Ho visto molte strade d’Europa prima di avere vent’anni. Poi sono stato a Goa, a Taos, a Eshfahan, ho visto grandi architetture antiche, udito suoni estinti, bevuto e mangiato con le mani l’offerta di silenziosi ospiti dagli sguardi eloquenti quanto discreti. So di avere compiuto un cammino privilegiato al quale ho tentato di restare fedele, offrendo da mangiare ad ogni visitatore, rispettando ed amando le regole del canto intonato, ritmato nel tempo. Ho allevato bambini e continuo a farlo.

Viaggiare attraverso il mondo è sempre stato una follia. Troppe le dispersioni, troppe le inefficienze di una vita da viaggiatore, eppoi attraversando lo spazio il tempo accelera, e la vita è già troppo corta. La mia esistenza si svolge fra la stanza dei bambini e la cucina, ed è perfetta così. L’orto dovrebbe forse essere più grande, per avere la possibilità di lasciar entrare la vita selvaggia, ma anche l’ordine e la pulizia sono benedizioni del cielo.

Sono abbastanza vecchio da sapere di aver sprecato molto tempo, senza aprirmi ad una esperienza sufficiente e nemmeno ad una intelligenza degna, ma so che valore ha il mondo, so che valore ha per i suoi abitanti. Ogni viaggio è una peregrinazione verso il proprio cuore, cammino infido e carico di accidenti inaspettati, così come di trappole in cui desideriamo cadere. Ogni mondo è una mappa della nostra nozione dell’universo, e nel mondo siamo irrilevanti.
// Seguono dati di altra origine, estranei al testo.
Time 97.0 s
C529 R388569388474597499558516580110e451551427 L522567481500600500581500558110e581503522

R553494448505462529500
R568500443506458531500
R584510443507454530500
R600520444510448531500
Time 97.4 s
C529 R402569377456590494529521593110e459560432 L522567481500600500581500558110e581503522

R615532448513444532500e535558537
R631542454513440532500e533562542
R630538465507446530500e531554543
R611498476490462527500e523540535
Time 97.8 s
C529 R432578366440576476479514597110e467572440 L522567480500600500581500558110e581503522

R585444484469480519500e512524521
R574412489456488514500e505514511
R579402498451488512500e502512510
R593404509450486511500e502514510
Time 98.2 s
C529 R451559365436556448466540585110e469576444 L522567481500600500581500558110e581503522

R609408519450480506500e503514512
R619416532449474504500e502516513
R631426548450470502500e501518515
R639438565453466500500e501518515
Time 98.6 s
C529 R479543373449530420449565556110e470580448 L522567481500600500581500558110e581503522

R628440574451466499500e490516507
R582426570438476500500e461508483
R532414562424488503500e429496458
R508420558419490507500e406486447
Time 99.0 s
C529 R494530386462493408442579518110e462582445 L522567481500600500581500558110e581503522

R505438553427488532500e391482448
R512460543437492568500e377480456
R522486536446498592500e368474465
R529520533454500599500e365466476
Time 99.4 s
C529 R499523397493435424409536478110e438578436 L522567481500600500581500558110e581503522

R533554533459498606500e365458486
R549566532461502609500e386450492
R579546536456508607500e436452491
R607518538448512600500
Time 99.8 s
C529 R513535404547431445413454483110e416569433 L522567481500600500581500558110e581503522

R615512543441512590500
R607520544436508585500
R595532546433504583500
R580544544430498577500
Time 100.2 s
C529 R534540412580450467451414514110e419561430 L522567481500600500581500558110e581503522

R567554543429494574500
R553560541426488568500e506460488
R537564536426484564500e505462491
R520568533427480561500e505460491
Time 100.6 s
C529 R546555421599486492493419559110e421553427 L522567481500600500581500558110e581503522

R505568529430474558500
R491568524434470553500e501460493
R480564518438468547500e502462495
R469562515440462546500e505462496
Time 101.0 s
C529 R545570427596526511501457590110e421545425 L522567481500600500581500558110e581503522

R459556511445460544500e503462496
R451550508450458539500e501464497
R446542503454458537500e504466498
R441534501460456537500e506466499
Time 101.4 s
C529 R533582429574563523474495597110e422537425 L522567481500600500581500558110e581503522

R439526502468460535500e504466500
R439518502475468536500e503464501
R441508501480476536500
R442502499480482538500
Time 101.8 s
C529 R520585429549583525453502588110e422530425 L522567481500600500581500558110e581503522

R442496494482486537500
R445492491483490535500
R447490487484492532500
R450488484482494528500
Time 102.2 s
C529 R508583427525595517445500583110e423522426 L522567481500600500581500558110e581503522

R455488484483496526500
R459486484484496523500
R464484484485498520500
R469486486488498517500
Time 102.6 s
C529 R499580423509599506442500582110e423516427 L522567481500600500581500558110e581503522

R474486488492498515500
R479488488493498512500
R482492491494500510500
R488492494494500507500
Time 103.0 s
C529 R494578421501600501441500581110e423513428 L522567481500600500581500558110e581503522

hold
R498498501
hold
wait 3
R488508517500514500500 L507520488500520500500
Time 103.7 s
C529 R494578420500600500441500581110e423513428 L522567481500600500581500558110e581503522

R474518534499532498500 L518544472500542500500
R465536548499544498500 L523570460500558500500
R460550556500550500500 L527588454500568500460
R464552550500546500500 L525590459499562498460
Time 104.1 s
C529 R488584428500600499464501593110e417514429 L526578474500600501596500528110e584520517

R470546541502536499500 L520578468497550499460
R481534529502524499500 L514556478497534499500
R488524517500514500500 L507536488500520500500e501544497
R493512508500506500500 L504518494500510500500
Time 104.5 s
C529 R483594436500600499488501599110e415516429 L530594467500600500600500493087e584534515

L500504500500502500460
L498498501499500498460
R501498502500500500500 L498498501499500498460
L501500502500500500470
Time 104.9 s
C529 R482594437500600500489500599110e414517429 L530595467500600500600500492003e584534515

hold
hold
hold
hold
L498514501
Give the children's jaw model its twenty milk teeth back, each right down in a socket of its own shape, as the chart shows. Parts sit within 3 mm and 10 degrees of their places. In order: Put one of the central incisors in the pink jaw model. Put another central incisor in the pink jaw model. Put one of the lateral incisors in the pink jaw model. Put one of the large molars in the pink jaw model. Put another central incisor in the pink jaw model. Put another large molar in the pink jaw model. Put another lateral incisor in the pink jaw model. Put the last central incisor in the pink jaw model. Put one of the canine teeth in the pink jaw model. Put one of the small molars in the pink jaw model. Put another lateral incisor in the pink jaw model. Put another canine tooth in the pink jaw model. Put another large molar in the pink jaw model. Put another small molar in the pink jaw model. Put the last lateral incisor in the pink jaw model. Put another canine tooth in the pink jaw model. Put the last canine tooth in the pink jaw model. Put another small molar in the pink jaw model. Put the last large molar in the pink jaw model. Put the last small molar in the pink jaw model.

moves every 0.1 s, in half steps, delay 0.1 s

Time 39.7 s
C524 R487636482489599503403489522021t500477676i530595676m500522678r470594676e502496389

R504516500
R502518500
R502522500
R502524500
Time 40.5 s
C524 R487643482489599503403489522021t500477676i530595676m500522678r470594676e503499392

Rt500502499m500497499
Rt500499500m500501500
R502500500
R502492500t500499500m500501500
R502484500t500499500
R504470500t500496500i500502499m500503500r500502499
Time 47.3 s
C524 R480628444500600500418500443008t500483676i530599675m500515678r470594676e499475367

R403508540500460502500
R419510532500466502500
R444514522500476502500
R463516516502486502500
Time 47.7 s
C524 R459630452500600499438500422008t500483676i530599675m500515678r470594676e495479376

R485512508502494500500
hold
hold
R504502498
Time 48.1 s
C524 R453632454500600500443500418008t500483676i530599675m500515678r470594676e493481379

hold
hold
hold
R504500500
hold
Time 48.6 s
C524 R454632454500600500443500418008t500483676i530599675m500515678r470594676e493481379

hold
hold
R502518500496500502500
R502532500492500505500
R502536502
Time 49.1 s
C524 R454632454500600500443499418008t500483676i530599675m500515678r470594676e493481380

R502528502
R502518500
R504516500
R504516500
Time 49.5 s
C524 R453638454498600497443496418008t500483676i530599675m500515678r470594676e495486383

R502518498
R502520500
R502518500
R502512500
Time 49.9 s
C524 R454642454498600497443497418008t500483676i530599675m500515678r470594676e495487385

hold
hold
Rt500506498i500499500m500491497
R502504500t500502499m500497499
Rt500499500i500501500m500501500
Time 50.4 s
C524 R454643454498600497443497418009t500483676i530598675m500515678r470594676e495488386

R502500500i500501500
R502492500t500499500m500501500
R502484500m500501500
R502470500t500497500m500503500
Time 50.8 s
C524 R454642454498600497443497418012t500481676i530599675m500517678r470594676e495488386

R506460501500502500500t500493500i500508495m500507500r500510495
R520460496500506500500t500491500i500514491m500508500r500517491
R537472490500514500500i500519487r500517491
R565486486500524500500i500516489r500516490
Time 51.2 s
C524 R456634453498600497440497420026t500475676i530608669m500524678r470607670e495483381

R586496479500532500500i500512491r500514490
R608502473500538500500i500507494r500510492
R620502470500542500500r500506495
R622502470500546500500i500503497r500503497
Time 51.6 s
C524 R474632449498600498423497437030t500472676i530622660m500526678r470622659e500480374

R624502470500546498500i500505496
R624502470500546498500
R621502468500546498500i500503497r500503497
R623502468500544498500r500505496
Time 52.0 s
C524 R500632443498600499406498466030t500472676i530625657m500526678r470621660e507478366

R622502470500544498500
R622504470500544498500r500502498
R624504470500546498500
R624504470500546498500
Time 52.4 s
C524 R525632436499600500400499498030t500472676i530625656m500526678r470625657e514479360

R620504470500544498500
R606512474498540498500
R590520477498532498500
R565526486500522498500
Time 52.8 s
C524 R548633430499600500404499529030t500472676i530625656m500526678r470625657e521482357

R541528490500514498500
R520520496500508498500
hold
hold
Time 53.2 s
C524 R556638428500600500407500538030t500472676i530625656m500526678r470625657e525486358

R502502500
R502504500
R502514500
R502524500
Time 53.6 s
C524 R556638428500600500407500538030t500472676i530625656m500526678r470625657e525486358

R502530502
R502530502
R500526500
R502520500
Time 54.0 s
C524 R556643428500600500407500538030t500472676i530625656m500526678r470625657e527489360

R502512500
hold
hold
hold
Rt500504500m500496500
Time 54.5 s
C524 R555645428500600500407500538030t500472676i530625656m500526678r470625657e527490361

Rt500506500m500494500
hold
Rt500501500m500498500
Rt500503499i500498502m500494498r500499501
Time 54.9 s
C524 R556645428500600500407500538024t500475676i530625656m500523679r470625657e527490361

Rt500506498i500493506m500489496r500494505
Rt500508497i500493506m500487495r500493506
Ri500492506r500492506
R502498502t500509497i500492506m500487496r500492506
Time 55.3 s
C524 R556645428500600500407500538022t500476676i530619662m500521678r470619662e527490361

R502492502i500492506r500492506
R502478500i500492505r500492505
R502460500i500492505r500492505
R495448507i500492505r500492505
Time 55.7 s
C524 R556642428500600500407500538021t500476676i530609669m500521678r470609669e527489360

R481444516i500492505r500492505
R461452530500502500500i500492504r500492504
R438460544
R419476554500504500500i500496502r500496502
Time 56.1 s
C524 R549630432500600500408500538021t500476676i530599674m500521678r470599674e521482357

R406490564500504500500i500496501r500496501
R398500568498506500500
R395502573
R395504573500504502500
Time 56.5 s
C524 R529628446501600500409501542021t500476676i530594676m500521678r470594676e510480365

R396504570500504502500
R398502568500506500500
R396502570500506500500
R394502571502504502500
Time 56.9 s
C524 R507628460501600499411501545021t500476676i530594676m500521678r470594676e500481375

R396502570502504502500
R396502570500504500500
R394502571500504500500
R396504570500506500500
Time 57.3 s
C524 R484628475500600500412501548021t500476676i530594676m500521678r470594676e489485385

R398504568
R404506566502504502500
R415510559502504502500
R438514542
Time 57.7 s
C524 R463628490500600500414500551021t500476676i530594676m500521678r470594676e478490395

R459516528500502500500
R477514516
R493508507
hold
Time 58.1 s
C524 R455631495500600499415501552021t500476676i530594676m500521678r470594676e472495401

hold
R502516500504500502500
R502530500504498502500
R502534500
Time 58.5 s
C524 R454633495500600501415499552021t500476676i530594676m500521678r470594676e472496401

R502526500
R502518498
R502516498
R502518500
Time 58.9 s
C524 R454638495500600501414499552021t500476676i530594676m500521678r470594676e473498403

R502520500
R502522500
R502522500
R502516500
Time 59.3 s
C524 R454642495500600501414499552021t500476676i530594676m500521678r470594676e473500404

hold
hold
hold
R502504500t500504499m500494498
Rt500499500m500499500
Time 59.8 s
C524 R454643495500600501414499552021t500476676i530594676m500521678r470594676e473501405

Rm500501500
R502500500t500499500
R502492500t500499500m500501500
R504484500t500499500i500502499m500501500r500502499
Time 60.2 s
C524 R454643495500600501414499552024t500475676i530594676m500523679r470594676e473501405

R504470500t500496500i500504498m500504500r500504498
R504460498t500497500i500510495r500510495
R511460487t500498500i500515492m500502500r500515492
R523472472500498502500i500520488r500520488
La mia lunga pratica seduto per terra mi ha insegnato due cose: il mio corpo è sempre esteso oltre la mia capacità di visione e la speranza è sempre abbastanza vicina da tendermi la mano. Resto in esercizio, nelle mie quotidiane faccende, abbastanza da tenere la mente occupata ed il cuore flessibile. Ma non c’è più nulla che il mondo fuori dal mio giardino può fornire che sia utile a prepararmi alla morte. Le poche foglie che il vento porta bastano per il mio fuoco.